Teachers countered that they, in fact, received “zero training… to make remote learning better.”
As of Monday, August 24, there was still no official start date for the 2020-2021 school year, and the United Federation of Teachers was threatening a “job action” (i.e. strike) unless their list of safety demands were met.
Reports that UFT president Michael Mulgrew was making calls to union representatives in every borough, gathering support for a “job action” (i.e. strike) appeared to spur the Mayor into a flurry of Potemkin action
On Monday, August 24, he announced that all schools – traditional public, public charter, and private – could submit proposals to use outside spaces during the instructional day, whether it be tents set up in playgrounds, closing streets, or taking advantage of parks. (Where would schools get funding for such extras? Carranza suggested utilizing PTA funds. And for schools that lacked such funds, well, uh, maybe other schools would share?)
The fact that principals found out about this from the press conference says it all. More smoke & mirrors. https://t.co/XnDr5tO4dq— Presidents’CouncilDistrict26 (@PCDistrict26) August 24, 2020
De Blasio promised that every school that submitted a proposal by Friday, August 28, would receive a response by the following Friday, September 4.
Yes, that means the DOE would potentially read and review over 1,700 proposals in one week, and respond to each. Does that seem feasible to anyone who has dealt with DOE bureaucracy?
As my rising high school Junior son suggested, “Sure, if they just reject everyone.”
Even that sounds optimistic.
“I’m losing patience, respectively, because so many people don’t know what they’re talking about,” @NYCMayor says when @BrianLehrer tries to ask about equity issues over outdoor learning. “Give me a break.”— Kathleen Culliton (@K_Culliton) August 28, 2020
Then, on Tuesday, August 25, De Blasio announced that he was dispatching over 100 teams of engineers from the School Construction Authority to inspect the ventilations systems of every single building set to welcome students and teachers come September. These new teams would be on top of the teams that he swore had been working tirelessly all summer to… do the same thing.
He promised that every classroom in all 1,600+ buildings (some buildings house more than one school) would be thoroughly assessed within one week. Does that seem feasible to anyone who has dealt with DOE bureaucracy?
“Sure,” my son said, “If they don’t do a good job. Why are you assuming they intend to do a good job?”
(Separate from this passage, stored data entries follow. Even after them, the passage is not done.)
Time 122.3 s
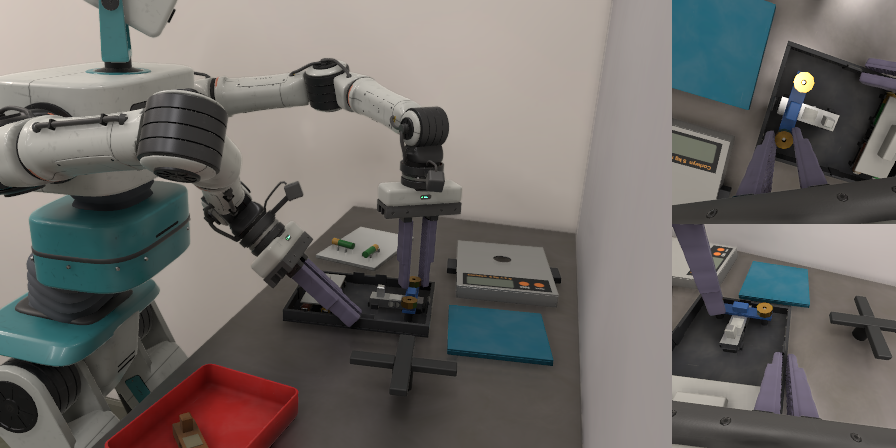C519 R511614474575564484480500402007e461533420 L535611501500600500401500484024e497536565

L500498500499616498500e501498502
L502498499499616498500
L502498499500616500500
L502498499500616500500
Finally, on Thursday, August 27, parents at long last got the answer to the question of: Who Will Teach My Children?
The city is ALSO creating a new job title of “virtual content specialist,” to help provide instructional resources for online learning. Seems that they have not even posted these jobs yet, two weeks out:— Jillian Jorgensen (@Jill_Jorgensen) August 27, 2020
“Additional guidance on posting and filling the role is forthcoming.”
Of course, this approach requires MANY extra teachers — generally, double, although guidance notes some high school level block programming may eliminate need for remote teachers for certain classes.— Jillian Jorgensen (@Jill_Jorgensen) August 27, 2020
Big question is where all this staff is coming from and what it will cost.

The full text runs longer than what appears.